Isabel Williams believes her next winner of the jump season will confirm her conviction she was right to pursue horse racing despite its dangers.
At 27 years of age Williams is already Wales’ leading female jockey. Now she needs one more triumph to ride out her claim and become a fully-fledged professional.
A claim is a sliding-scale weight advantage for a horse ridden by a relatively inexperienced jockey. Once a conditional jockey has 75 career winners, they lose their claim and join the ranks of the elite.
Williams, of Llancarfan in the Vale of Glamorgan, has 74 winners and is eagerly awaiting her next success.
Her most recent win was at Doncaster on 1 March, riding Patriotik to victory in a three-mile hurdle.
“As the 75th creeps closer and you have another winner and another winner, all you want is more,” says Williams.
“I’ve got one more win to ride out my claim and I suppose that’s quite a big thing to do. I don’t know the exact percentage of jockeys who get their licence and go on to ride out their claim, but I think it’s pretty small.”
Recent statistics have put the conversion figure from starting out as a conditional jockey to becoming a full, elite professional at between only 10 and 15%.

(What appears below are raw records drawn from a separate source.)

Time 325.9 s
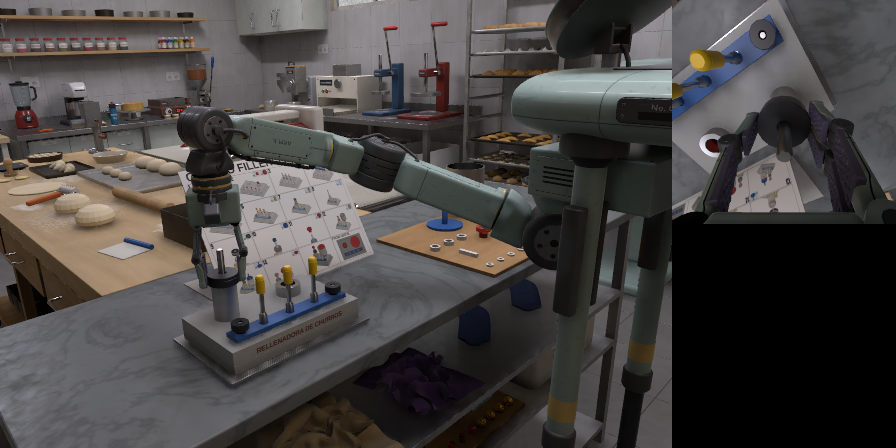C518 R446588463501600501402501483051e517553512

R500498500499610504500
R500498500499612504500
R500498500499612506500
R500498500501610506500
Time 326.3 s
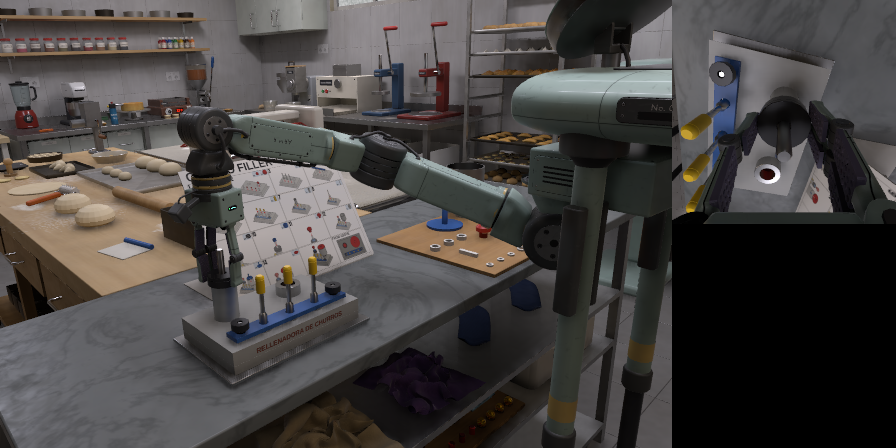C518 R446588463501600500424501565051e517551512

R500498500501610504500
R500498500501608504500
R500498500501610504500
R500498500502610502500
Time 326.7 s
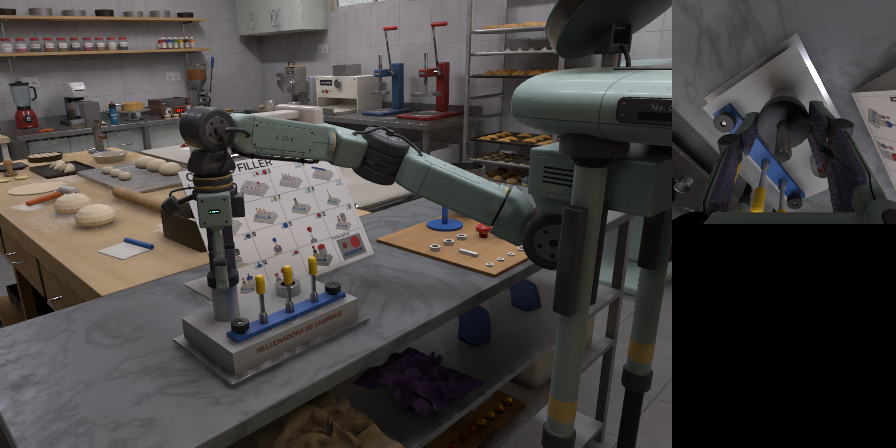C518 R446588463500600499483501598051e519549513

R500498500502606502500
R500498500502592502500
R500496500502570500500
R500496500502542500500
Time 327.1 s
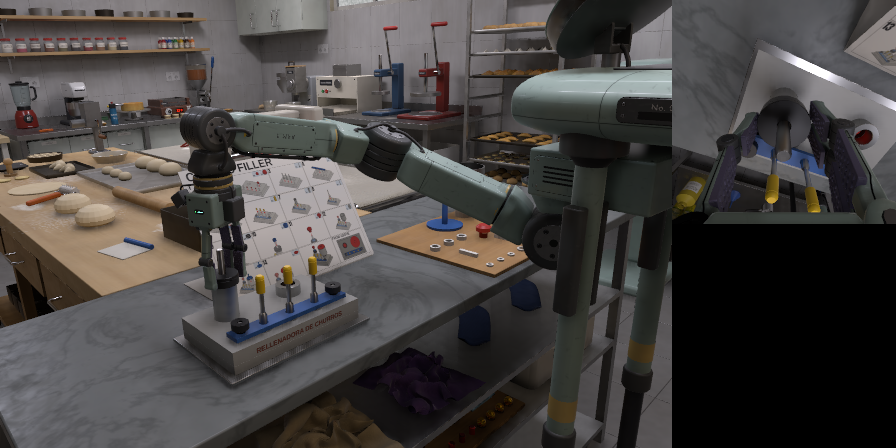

Reasons for jockeys quitting before gaining 75 winners include the demands of making the weight and the risks of sustaining serious injury.
Williams, the daughter of leading Welsh trainer Evan Williams, began riding ponies aged five and says the worst injury she has suffered in 658 career races was a fractured cheekbone.

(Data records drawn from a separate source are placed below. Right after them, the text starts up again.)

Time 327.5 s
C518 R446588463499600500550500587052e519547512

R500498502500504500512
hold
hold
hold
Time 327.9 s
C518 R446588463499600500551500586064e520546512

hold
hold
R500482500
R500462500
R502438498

“It wasn’t even during the race, it was cantering up to the start and the horse decided he wanted to go faster than I wanted him to,” she says.
“That was really sore, but other than that I’ve had no really serious injuries, touch wood.”
The issue of rider safety in racing returned to the fore when 24-year-old Michael O’Sullivan, a Cheltenham Festival-winning jockey, died after injuries sustained in a fall at Thurles on 6 February.
“What happened to Michael O’Sullivan was heart-breaking – for his family, obviously, but also for everyone in racing because it touches everyone in a close-knit community,” says Williams.
“And the reality is it can happen to anybody. But I suppose you can’t think like that. You have to live your own life and do what you want to do.
“If you thought about the risks involved in anything, then you might never get in a car in the morning, or get on a plane to go on holiday. Yes, the sport is dangerous, but it is also made as safe as it can be.”